Ambos soltamos una carcajada.

—La encontraba irresistible —prosiguió Roger—. Era como un pequeño animal desprovisto de pelo. Me la tiraba cada vez que se presentaba la ocasión. Mientras mi madre dormía lo hacíamos en el baño, de pie. En un par de ocasiones nos acostamos en uno de los dormitorios; nunca tardábamos más de veinte minutos, cronometrados. Terry se bajaba las braguitas de color rosa hasta los tobillos. Apestaba a un perfume que se llamaba Vals Azul.

Yo sonreí.

—Te comprendo perfectamente —dije—. Y, a pesar de todo, te enamoraste de ella.

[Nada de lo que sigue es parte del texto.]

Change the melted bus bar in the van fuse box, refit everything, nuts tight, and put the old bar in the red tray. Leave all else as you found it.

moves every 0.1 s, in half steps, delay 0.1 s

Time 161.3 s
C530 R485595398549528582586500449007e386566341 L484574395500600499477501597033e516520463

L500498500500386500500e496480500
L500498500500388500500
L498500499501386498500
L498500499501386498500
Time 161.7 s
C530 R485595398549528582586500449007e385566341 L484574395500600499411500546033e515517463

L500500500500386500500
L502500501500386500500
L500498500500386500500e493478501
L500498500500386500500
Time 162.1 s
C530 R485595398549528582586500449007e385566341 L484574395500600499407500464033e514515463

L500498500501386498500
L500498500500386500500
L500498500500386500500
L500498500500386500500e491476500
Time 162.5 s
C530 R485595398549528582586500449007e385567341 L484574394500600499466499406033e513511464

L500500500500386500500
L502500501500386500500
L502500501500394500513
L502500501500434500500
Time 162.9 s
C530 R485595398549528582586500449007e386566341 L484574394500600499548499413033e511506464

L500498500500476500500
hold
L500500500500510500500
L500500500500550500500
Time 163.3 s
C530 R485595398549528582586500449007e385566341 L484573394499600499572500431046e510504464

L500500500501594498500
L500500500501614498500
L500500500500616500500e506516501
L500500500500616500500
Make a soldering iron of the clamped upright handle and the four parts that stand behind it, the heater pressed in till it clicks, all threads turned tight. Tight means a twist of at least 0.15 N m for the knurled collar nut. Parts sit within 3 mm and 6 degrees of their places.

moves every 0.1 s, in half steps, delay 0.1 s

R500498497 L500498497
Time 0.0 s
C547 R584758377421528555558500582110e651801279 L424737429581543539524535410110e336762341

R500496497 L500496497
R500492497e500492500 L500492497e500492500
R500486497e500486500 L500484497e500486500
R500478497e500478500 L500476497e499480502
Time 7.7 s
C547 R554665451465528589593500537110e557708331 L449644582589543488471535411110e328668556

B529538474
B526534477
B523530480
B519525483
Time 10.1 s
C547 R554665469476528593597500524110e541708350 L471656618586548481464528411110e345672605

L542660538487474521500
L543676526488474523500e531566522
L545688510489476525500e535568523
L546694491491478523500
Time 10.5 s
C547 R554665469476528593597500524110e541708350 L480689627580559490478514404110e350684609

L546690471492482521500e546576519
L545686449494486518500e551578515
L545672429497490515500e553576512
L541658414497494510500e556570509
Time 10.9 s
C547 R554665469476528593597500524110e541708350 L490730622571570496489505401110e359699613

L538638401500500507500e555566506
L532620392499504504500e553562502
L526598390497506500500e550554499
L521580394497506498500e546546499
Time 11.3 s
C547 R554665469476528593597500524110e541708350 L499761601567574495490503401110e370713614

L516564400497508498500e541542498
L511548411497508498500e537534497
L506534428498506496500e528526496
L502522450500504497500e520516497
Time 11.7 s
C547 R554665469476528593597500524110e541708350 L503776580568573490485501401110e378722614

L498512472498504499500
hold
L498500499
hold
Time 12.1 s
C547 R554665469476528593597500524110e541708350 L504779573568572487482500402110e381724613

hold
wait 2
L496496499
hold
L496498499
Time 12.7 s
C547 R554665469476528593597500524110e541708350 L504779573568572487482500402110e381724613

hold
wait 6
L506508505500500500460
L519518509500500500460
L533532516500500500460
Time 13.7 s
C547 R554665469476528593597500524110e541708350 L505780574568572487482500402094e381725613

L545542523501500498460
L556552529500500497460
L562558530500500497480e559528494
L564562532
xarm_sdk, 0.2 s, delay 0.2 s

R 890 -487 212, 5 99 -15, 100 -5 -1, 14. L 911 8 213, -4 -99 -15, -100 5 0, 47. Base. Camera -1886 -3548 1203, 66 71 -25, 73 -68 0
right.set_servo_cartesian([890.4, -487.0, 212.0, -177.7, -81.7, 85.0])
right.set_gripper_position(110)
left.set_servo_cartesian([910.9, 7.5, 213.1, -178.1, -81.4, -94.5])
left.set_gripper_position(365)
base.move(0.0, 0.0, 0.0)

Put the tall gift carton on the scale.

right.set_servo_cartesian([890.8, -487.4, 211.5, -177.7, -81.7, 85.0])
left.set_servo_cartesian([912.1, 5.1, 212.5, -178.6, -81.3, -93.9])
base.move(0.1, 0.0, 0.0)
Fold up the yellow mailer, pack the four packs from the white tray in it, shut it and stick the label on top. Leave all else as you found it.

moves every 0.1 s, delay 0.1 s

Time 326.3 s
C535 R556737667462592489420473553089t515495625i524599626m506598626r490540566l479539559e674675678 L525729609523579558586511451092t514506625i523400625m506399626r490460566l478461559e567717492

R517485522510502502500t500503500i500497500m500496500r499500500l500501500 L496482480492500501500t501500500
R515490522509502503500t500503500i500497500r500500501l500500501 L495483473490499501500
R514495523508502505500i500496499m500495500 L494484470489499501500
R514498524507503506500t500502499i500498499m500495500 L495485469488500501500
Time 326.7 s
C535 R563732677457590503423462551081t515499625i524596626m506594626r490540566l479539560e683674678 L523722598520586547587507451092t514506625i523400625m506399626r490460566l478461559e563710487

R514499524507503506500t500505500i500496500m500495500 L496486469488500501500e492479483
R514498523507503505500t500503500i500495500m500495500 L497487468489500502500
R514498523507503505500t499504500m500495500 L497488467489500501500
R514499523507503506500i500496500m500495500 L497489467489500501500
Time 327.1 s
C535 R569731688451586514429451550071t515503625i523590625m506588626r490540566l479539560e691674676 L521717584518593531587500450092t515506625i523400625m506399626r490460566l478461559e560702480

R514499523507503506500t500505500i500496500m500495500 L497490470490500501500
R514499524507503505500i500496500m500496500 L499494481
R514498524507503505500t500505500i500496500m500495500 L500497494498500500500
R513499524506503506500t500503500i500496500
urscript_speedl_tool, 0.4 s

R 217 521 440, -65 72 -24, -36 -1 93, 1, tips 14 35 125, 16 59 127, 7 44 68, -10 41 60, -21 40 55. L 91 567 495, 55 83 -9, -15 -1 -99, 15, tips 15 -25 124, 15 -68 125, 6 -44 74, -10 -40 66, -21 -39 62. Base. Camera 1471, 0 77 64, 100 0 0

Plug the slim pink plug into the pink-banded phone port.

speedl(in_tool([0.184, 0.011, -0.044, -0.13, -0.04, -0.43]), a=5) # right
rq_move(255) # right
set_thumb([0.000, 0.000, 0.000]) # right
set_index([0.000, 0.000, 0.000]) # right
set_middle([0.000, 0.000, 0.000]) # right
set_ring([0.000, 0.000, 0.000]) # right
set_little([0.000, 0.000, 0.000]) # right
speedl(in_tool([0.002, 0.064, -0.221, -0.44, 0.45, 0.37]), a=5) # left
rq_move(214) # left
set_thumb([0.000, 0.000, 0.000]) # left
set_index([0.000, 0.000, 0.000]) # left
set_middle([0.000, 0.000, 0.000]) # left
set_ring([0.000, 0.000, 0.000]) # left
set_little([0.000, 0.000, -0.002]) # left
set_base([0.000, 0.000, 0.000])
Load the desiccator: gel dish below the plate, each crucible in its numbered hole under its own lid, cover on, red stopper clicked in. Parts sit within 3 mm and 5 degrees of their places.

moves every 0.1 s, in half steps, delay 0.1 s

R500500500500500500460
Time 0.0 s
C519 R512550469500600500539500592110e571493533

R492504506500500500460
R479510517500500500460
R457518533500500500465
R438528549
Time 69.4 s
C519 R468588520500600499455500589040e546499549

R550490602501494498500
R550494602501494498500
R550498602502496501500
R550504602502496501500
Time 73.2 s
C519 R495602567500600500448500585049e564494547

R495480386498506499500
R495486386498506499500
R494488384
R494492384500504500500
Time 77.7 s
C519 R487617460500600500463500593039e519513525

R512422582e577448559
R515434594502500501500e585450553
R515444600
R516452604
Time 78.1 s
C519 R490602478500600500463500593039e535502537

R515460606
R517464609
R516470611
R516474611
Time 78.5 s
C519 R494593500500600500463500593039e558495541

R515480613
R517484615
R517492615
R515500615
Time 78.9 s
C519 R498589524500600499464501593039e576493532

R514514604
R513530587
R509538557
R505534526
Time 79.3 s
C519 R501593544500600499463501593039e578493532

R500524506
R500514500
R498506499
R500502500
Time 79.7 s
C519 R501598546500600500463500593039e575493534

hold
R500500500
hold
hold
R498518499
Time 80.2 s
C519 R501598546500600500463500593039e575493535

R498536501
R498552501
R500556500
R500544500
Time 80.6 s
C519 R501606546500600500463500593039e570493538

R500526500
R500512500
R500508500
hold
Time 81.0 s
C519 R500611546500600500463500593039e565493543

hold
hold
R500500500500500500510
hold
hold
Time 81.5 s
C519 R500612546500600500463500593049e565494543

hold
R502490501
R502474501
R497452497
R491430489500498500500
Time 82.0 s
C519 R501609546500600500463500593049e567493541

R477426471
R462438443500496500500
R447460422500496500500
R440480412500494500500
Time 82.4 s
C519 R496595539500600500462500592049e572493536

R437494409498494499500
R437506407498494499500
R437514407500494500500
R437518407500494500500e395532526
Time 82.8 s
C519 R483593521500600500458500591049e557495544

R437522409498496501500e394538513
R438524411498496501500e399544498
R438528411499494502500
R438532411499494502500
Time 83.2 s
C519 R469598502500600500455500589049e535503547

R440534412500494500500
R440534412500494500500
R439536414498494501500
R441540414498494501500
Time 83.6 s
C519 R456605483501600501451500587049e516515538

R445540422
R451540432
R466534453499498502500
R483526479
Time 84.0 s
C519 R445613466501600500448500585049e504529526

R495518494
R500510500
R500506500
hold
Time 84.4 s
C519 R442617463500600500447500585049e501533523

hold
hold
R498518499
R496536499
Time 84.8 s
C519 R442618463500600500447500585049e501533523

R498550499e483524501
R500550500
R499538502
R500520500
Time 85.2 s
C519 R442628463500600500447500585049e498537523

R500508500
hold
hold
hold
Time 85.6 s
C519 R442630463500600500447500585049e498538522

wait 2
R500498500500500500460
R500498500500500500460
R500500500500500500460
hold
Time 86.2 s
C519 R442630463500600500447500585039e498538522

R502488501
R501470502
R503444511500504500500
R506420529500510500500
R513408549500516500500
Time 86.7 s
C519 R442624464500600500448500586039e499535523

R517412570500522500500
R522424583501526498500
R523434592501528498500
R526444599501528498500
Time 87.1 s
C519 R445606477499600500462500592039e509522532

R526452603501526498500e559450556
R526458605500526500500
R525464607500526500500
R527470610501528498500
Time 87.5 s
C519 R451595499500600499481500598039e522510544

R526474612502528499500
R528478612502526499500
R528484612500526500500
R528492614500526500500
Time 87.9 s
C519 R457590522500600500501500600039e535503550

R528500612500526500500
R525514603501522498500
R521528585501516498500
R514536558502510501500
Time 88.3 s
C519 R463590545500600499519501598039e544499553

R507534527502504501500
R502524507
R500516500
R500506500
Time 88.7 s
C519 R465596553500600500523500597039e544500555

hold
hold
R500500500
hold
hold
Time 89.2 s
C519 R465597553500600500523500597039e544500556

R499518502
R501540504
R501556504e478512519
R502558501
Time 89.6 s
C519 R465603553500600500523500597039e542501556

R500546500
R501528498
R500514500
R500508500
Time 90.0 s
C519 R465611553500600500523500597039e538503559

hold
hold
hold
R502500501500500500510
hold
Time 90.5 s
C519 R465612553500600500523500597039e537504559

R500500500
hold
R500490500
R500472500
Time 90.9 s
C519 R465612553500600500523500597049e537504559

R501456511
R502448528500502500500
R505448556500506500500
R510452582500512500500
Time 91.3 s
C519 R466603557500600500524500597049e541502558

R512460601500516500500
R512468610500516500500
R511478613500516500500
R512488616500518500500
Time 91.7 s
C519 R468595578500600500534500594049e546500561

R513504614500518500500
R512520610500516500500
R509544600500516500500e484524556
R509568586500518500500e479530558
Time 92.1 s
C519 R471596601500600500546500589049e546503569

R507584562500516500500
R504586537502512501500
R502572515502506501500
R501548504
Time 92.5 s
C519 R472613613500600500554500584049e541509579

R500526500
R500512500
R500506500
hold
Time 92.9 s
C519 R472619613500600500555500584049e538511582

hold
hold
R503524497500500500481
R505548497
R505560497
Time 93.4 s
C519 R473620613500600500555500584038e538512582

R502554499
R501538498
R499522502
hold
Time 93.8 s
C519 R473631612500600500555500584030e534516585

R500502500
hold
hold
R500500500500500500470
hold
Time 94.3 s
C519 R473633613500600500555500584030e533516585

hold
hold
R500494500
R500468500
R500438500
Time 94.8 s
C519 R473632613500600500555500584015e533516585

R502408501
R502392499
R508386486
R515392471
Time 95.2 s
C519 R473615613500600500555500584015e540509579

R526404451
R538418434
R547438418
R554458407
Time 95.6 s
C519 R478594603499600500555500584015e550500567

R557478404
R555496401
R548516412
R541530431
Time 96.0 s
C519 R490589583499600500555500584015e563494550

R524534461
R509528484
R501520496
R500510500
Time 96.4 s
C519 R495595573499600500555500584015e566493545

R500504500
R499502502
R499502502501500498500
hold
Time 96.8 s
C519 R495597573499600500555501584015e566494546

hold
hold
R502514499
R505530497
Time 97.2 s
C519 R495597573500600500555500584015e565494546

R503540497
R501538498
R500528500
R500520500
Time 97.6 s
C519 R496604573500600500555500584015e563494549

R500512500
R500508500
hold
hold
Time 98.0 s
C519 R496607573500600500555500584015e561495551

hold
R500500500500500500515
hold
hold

—Me encontraba a tres mil doscientos kilómetros de mis mujeres y mis chicos de Nueva York y de ese poder barato que ofrece el negocio de las drogas, de los guardaespaldas que se apresuran a abrirte la puerta de la limusina y las chicas que te dicen que están locas por ti mientras te prestan sus favores en el asiento trasero sólo porque ha corrido la voz que la noche anterior te cargaste a un tipo.

—Somos más parecidos de lo que había imaginado. He vivido una mentira basada en los dones que poseo.

—¿A qué te refieres? —preguntó Roger.

—No tengo tiempo de explicártelo. No es necesario que me conozcas. Sigue hablándome de Terry. ¿Cómo es que nació Dora?

—Terry se quedó embarazada. Me dijo que tomaba la píldora. Creía que yo estaba forrado. Le tenía sin cuidado que yo no la amara; tampoco ella me quería. Era la persona más estúpida e ignorante que he conocido. Me pregunto si no sientes nunca la tentación de chupar la sangre a cretinos como ella.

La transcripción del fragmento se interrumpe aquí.